Interactions of cell-surface galactosyltransferase with immunoglobulins

Abstract

Detection of the activity of β-1,4-galactosyltransferase (β-1,4-GT) in suspensions of viable mouse hepatocytes, the human hepatoma cell line Hep G2, the human colonic adenocarcinoma cell line HT-29, the monocyte-like cell line U937, and human splenic B and T lymphocytes suggested the presence of β-1,4-GT, in an enzymatically active form, on plasma membranes. The presence of β-1,4-GT on cell surfaces was also indicated from the effect of trypsinization of live cells, which significantly reduced cell surface β-1,4-GT activity, but did not affect the activity associated with cytoplasmic membranes. Furthermore, the presence of β-1,4-GT on the cell surface was demonstrated by indirect immunofluorescence staining of cells with anti-β-1,4-GT antibody. The detection of radioactivity in immunoglobulins (Ig) and their component chains after incubation with suspensions of intact cells in the presence of Mn 2+ and UDP-[ 3H]-galactose, indicated that Ig molecules were galactosylated.
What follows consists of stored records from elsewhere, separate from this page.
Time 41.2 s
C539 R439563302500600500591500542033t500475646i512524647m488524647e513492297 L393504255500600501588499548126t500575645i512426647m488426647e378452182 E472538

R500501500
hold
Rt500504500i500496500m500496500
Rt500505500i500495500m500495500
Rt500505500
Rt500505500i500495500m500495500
In the absence of UDP-[ 3H]-galactose, β-1,4-GT on cell surfaces, or immobilized on Sepharose-4B, formed stable complexes with galactose acceptors, including Ig. The efficiency of binding decreased in the order: J chain > α chain > μ chain > polymeric IgA2 > monomeric/polymeric IgA1 > IgM > IgG. Thus, β-1,4-GT could act as a cell-surface receptor for Ig through a cation-dependent, lectin-like association of the β-1,4-GT with the carbohydrate moieties of the Ig. This was confirmed by indirect surface immunofluorescence and radiolabeled ligand binding assays. The binding was inhibitable by EDTA, α-lactalbumin (in the presence of glucose), GlcNAc, or uridine 3',5'dialdehyde. At 37°C, the apparent affinity constants and association rate constants of interaction between cell surface β-1,4-GT on glutaraldehyde-fixed HT-29 and U937 cells and α2 chain or monomeric IgA1 were in the range from 7.1 × 10 7 to 4.6 × 10 8 M −1 and from 1 × 10 5 to 3 × 10 6 M −1 s −1, respectively. The dissociation rate constants and half time of dissociation calculated from these data were in the range from 2.1 × 10 −2 to 5.0 × 10 −4 s −1 and from 33 to 1380 s, respectively. The number of α2 or IgA1 molecules bound per HT-29 and U937 cell were in the range from 1.9 × 10 5 to 1.3 × 10 6. The binding of IgA by the cell surface β-1,4-GT was not associated with internalization or the catabolic degradation of the ligand.